На другой же день, калькуттский банк закрылся, а потом, когда предъявлены были к расчету огромные векселя, хотя между-тем Рамунляль ужь не только умер, но был похоронен, и вдовы его рыдали над его могилой, - по всей Калькутте разнесся слух, что в казначействе Бонделькондской банковой компании оставалось всего на все 800 рупий на расплату по обязательствам, простиравшимся на на первое время до четырех лакков; спустя шестьдесят дней, затворились ставни в доме No 175, в Лотбери, где помещалась лондонская контора индейской Бонделькондской банковой компании, и на тридцать пять тысяч фунтов стерлингов её векселей не принято агентами её, мистерами Бэнсом, Джолли и К°, в Фог-Корте.

Когда пришли из Калькутты известия об этом ужасном банкротстве, оказалось, что принц-негоциянт Рамунляль был должен бонделькондской банковой компании двадцать пять лакков рупий, которых уплата обезпечивалась одною достопочтенною его подписью. Оказалось, что один из кассиров банка, всеми уважаемый Чарли Кондор (славный малый, известный хорошими обедами и исполнением шуточных ролей в фарсах на Чоурингском театре) задолжал банку девяносто тысячь фунтов; вместе с тем, открылось, что реверендиссим Баптист Бельмэн, главный регистратор калькуттской конторы приложения печатей (отличнейший любитель-проповедник, который обратил в христианскую веру двух туземцев и у которого на солидных вечерах в Калькутте всегда бывало множество гостей), поживился семидесятью тремя тысячами фунтов, за которые он сидел в банкротском суде, прежде чем вступил в исправление обязанностей в своей конторе. В оправдание мистера Бельмэна надо сказать, что он, может-быть, не предчувствовал катастрофы, постигшей Бонделькондскую банковую компанию; так как, не более как за три недели до закрытия этого знаменитого банка, мистер Бельмэн, как опекун детей сестры своей, вдовы полковника Грина, сбыл все компанейския ассигнации, составлявшия достояние покойного, и вырученные деньги внес в банк, который платил большие проценты: векселями этого банка, выданными на имя лондонских его корреспондентов, он наделил мистрисс Грин, когда она отправлялась в Европу, с многочисленной семьей малюток, на пароходе Бурремпутер.

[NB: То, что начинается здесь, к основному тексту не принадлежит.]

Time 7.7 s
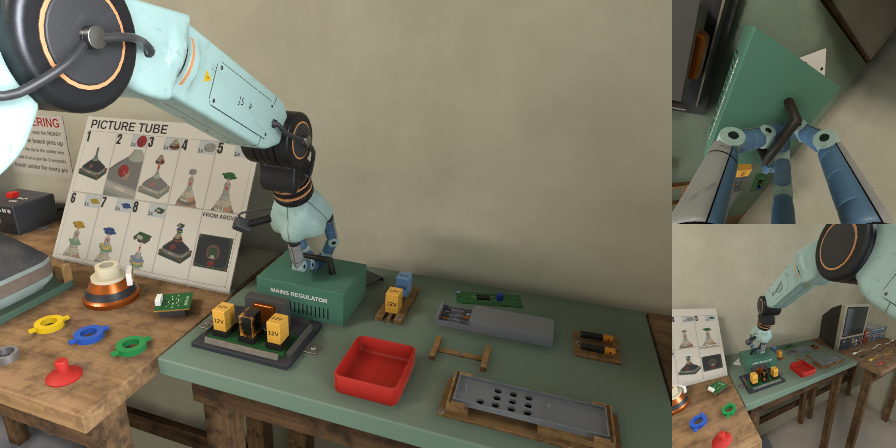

Теперь вам объяснено название этой главы, и вы знаете, почему Томас Ньюком ни разу не заседал в парламенте. Где теперь наши любезные, старинные друзья? Где экипажи и кони Рози? Где её бриллианты и побрякушки? На окнах роскошного нового дома налеплены объявления. Шайки еврейских джентльменов, с шляпой на голове, ходят по гостиным, заглядывают в спальни, взвешивают и оценяют бедное серебряное кокосовое дерево, разсматривают серебряную посуду и хрусталь, щупают шелковые занавесы, озирают оттоманки, зеркала и сотни предметов мишурной пышности. Вот будоар Рози, который с такою любовью убирал её свекор; вот мастерская Клэйва с сотнею картин; вот скромная комнатка полковника чуть не на чердаке, с железной кроватью, простыми сундуками, сопровождавшими его во многим индейских походах; со старинной форменной шпагой и еще другою, которую поднесли ему при прощанье туземные офицеры его полка. Воображаю, какую рожу делают торгаши, пересматривая этот походный гардероб и смекая как плоха будет пожива. В числе платья, сохранились старый мундир и другой, новый, сделанный полковником в то время, когда миленькая Рози представлялась ко двору. У меня не доставало духу смотреть на расхищение пожитков бедного полковника. При продаже постоянно присутствовал Ф. Бейгэм и со слезами на глазах извещал нас о ходе аукциона. - Один лоскутник стал смеяться надо мной, говорит Ф. Бейгэм: зато, что я при входе в гостиную доброго полковника снял с головы шляпу. Я сказал ему, что если он осмелится промолвить еще одно слово, так я приколочу его. - Мне кажется, Ф. Бейгэму можно в этом случае простить за соревнование аукционерам. Где вы, миленькая Рози и бедный безпомощный младенец? Где ты, добрый Клэйв, благородный друг моей юности? Ах! горькую приходится рассказывать повесть, грустную писать страницу! Минуем их скорее - не люблю я размышлять о друге в горести.